4

So I'm new to this Thread stuff and I wrote a simple program to test avoiding Race Conditions. My first attempt was with Named Inner classes :

/* App1.java */

package ehsan;

import java.util.concurrent.ExecutorService;
import java.util.concurrent.Executors;

public class App1{
    private final int poolSize = 10;
    private final int numLoop = 5;
    private int lastThread = 0;

    public App1() {
        ExecutorService taskList = Executors.newFixedThreadPool(poolSize);
        for (int i = 0;i < poolSize;i++) {
            taskList.execute(new Counter());
        }
        taskList.shutdown();
    }

    private class Counter implements Runnable{

        @Override
        public void run() {
            synchronized (this) {
                int currentThread = lastThread;
                System.out.println("Current thread : "+currentThread);
                lastThread = lastThread + 1;
            }
            System.out.println("Thread was executed");
        }
    }

}

and App1Test.java :

package ehsan;

import java.io.IOException;

public class Test {
    public static void main(String[] args) throws IOException {
        new App1();
    }
}

So as a result it showed : 

Current thread : 0
Thread was executed
Current thread : 1
Thread was executed
Current thread : 1
Thread was executed
Current thread : 3
Thread was executed
Current thread : 4
Thread was executed
Current thread : 5
Thread was executed
Current thread : 6
Thread was executed
Current thread : 7
Thread was executed
Current thread : 6
Current thread : 8
Thread was executed
Thread was executed

And whole things got mixed up and I'm facing Race conditions here even when I've use synchronized there.

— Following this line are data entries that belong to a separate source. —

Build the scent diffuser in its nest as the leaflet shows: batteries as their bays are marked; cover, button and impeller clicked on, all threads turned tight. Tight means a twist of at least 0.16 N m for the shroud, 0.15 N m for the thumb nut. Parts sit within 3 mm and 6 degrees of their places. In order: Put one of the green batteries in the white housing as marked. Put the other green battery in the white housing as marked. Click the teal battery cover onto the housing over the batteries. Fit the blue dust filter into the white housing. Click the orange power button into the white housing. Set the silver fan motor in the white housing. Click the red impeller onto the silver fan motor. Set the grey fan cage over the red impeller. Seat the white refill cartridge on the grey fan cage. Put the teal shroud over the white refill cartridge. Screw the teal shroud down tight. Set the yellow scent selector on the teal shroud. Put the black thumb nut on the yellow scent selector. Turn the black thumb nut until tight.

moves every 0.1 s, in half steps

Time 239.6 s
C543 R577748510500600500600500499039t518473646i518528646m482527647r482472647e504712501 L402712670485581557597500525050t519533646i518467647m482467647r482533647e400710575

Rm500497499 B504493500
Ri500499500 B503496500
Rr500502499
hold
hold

But my second attempt worked! : 

package ehsan;

import java.util.concurrent.ExecutorService;
import java.util.concurrent.Executors;

public class App1 implements Runnable{
    private final int poolSize = 10;
    private final int numLoop = 5;
    private int lastThread = 0;

    public App1() {
        ExecutorService taskList = Executors.newFixedThreadPool(poolSize);
        for (int i = 0;i < poolSize;i++) {
            taskList.execute(this);
        }
        taskList.shutdown();
    }

    @Override
    public void run() {
        synchronized (this) {
            int currentThread = lastThread;
            System.out.println("Current thread : "+currentThread);
            lastThread = lastThread + 1;
            System.out.println("Thread was executed");
        }
    }
}

And the result was as I expected : 

Current thread : 0
Thread was executed
Current thread : 1
Thread was executed
Current thread : 2
Thread was executed
Current thread : 3
Thread was executed
Current thread : 4
Thread was executed
Current thread : 5
Thread was executed
Current thread : 6
Thread was executed
Current thread : 7
Thread was executed
Current thread : 8
Thread was executed
Current thread : 9
Thread was executed

So my question is why my first attempt didn't work and the second one worked greatly? Thanks for helping me, I'm a beginner in Multi-Threaded programming!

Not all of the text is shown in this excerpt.